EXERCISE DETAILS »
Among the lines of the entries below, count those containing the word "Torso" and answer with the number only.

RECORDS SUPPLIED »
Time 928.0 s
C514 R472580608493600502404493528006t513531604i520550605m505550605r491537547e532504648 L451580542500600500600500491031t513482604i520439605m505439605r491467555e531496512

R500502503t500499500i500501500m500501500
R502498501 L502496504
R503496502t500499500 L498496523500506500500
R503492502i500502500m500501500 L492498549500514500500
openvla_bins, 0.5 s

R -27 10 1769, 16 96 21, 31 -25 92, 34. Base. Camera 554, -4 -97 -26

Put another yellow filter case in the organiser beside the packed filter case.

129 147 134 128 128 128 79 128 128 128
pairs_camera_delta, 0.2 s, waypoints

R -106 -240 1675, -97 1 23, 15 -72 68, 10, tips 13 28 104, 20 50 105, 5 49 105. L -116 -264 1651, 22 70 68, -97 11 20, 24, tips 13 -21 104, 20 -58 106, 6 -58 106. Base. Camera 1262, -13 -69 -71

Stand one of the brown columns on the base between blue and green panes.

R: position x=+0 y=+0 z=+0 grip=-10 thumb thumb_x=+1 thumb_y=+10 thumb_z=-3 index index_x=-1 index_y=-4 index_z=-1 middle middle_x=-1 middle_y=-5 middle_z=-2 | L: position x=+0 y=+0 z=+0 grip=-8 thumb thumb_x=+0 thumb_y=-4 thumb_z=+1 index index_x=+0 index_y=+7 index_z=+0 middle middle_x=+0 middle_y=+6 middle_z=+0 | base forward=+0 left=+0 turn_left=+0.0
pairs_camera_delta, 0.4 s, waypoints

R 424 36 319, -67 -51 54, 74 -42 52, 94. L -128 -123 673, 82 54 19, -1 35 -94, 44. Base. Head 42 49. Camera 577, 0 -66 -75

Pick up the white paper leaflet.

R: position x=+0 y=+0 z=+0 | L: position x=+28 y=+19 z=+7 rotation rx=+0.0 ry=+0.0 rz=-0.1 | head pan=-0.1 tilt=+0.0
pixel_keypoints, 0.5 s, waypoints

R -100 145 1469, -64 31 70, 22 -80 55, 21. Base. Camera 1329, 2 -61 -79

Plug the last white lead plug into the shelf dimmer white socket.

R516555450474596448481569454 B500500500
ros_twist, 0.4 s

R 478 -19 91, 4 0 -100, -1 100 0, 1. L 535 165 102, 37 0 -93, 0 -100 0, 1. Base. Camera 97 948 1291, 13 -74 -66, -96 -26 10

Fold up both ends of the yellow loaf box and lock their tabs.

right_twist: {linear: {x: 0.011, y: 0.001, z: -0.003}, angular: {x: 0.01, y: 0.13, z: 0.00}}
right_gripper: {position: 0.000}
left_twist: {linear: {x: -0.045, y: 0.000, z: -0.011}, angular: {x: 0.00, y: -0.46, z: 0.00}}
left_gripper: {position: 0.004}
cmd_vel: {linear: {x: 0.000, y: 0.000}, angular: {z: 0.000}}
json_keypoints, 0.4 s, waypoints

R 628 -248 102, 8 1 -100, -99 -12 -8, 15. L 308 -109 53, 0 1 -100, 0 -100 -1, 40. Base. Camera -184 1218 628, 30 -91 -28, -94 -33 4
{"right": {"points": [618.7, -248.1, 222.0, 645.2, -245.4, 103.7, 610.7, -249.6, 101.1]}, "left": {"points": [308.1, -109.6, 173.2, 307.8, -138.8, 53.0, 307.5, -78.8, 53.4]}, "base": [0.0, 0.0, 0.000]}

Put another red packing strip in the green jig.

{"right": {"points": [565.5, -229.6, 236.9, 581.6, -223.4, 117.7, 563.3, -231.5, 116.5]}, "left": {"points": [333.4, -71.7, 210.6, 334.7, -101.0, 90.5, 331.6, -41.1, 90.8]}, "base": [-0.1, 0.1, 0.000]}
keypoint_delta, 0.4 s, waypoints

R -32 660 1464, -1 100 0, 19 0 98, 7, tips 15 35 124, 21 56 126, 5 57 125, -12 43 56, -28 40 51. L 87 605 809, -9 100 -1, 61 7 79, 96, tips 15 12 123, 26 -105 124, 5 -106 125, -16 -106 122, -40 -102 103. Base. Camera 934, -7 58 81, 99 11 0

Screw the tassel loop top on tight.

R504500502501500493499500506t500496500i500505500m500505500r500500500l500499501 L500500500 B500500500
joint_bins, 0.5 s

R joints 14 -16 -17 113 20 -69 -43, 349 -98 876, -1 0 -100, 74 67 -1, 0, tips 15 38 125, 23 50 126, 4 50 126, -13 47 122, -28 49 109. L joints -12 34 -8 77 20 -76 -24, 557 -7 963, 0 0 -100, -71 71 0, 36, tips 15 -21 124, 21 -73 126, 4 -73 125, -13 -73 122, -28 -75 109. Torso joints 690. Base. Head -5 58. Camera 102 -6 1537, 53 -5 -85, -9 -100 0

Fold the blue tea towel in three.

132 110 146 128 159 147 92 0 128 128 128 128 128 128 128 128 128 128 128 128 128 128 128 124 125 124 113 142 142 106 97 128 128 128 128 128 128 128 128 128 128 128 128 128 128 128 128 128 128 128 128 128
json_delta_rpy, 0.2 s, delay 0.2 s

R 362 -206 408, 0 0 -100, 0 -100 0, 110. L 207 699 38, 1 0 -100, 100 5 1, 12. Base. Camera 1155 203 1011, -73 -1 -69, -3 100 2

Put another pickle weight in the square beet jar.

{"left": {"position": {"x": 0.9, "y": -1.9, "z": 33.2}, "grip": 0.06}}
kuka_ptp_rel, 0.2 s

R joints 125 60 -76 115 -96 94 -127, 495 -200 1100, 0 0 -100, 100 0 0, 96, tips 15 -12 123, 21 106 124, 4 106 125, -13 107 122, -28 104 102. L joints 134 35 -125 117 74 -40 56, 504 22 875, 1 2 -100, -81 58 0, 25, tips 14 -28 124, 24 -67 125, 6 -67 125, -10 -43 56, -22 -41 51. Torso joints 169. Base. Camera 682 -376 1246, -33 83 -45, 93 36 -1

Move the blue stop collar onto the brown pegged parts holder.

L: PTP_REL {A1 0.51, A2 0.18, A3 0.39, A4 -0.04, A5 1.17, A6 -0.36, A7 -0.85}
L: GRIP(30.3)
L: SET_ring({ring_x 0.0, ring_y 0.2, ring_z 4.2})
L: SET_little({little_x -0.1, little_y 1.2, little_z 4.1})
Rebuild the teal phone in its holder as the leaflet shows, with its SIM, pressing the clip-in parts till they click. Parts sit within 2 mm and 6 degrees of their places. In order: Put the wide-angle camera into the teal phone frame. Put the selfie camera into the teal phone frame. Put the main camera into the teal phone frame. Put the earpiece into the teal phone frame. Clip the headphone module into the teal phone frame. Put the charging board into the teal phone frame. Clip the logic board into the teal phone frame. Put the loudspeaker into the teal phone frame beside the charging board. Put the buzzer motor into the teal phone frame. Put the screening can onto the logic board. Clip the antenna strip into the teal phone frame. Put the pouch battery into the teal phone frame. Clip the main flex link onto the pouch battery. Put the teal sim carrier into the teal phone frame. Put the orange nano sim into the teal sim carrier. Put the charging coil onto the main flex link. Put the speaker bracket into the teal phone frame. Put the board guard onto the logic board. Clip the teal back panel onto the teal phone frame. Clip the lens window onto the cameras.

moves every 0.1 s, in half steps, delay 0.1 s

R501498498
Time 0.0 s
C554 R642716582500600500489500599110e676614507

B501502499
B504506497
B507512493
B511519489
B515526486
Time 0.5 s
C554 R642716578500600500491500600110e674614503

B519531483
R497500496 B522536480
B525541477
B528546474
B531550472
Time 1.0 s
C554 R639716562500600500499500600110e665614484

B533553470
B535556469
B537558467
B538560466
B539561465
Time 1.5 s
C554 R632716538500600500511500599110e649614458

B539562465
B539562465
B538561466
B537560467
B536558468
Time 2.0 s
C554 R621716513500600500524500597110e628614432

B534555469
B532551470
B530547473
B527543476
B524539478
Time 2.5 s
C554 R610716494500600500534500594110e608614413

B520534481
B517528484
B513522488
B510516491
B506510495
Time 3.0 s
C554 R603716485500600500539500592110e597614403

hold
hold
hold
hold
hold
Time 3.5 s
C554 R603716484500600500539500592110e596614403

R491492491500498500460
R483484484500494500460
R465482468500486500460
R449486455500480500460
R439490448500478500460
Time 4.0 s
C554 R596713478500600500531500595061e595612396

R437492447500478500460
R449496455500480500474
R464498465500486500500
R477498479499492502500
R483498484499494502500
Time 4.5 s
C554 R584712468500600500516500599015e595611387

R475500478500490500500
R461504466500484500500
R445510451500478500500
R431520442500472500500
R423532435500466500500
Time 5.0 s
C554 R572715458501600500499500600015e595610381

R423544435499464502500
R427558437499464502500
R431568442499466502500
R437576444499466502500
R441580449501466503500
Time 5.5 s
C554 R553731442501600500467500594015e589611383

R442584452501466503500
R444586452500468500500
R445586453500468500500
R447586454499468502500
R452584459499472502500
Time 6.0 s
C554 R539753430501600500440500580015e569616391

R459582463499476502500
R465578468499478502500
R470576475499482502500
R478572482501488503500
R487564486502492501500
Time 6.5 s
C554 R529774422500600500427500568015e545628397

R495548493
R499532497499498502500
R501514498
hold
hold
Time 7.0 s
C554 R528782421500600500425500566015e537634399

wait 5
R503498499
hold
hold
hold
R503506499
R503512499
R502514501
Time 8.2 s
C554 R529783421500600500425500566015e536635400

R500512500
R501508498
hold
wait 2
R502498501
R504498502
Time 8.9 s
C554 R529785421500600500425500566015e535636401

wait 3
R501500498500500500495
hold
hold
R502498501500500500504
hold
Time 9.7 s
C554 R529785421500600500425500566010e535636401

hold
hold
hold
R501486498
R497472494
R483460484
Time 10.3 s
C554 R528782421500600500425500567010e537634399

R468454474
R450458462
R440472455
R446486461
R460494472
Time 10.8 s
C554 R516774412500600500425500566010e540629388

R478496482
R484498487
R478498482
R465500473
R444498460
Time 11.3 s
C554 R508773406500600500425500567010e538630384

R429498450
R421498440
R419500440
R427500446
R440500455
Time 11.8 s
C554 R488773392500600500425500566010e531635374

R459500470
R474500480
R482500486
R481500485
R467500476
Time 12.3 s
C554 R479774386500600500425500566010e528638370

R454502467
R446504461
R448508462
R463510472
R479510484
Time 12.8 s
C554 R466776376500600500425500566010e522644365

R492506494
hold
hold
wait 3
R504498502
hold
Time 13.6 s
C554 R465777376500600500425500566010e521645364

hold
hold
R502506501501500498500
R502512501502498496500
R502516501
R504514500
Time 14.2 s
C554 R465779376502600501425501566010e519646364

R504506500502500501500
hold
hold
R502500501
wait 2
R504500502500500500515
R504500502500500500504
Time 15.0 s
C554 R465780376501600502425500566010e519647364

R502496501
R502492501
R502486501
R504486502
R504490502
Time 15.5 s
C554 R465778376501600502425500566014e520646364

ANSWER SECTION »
2